2. Two sides and a non-included angle (SSA) — to find the other angles (the ambiguous case).
$$ \frac{a}{\sin A} = \frac{b}{\sin B} = \frac{c}{\sin C} $$
1. Label the triangle: side $a$ is opposite angle $A$, side $b$ opposite angle $B$, side $c$ opposite angle $C$.
2. Identify what is given and what you need to find.
3. Write the Sine Rule: $\frac{a}{\sin A} = \frac{b}{\sin B} = \frac{c}{\sin C}$.
4. Choose the pair of ratios that involve the given and required quantities.
5. Solve for the unknown (cross-multiply and use a calculator).
6. Check your answer (largest side opposite largest angle, etc.).
Triangle ABC with sides a, b, c opposite angles A, B, C respectively.
Sine Rule Example: Given A = 40°, B = 65°, a = 10 cm, find side b.
Problem: In $\triangle ABC$, $A = 40^\circ$, $B = 65^\circ$, and side $a = 10$ cm.
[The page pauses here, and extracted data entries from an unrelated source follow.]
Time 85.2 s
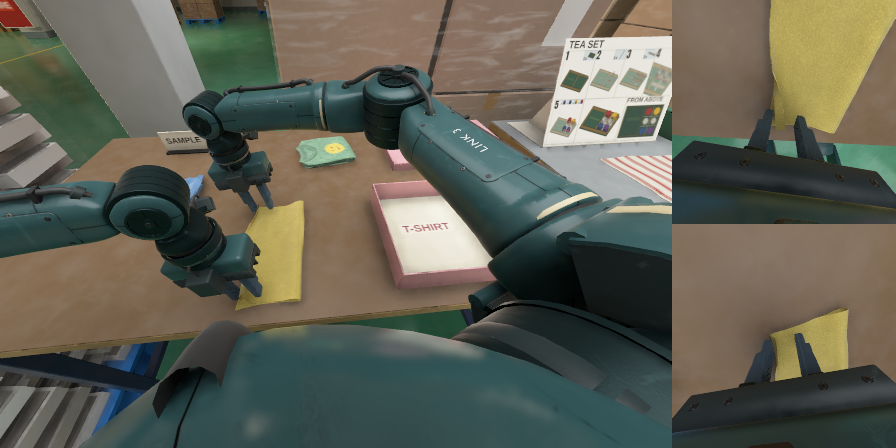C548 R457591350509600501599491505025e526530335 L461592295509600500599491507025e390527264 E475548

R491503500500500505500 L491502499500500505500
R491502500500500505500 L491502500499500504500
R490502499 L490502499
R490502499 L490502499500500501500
Find side $b$.
Formula: $\frac{a}{\sin A} = \frac{b}{\sin B}$
Solution:
Step 1: Write the Sine Rule: $\frac{10}{\sin 40^\circ} = \frac{b}{\sin 65^\circ}$
Step 2: Cross-multiply: $b = \frac{10 \times \sin 65^\circ}{\sin 40^\circ}$
Step 3: Calculate: $\sin 65^\circ \approx 0.9063$, $\sin 40^\circ \approx 0.6428$
$b \approx \frac{10 \times 0.9063}{0.6428} \approx \frac{9.063}{0.6428} \approx 14.10$ cm
Answer: $b \approx 14.10$ cm.
Sine Rule (SSA): Given p = 8, q = 12, Q = 50°, find angle P.
Problem: In $\triangle PQR$, $p = 8$ cm, $q = 12$ cm, and $Q = 50^\circ$. Find angle $P$.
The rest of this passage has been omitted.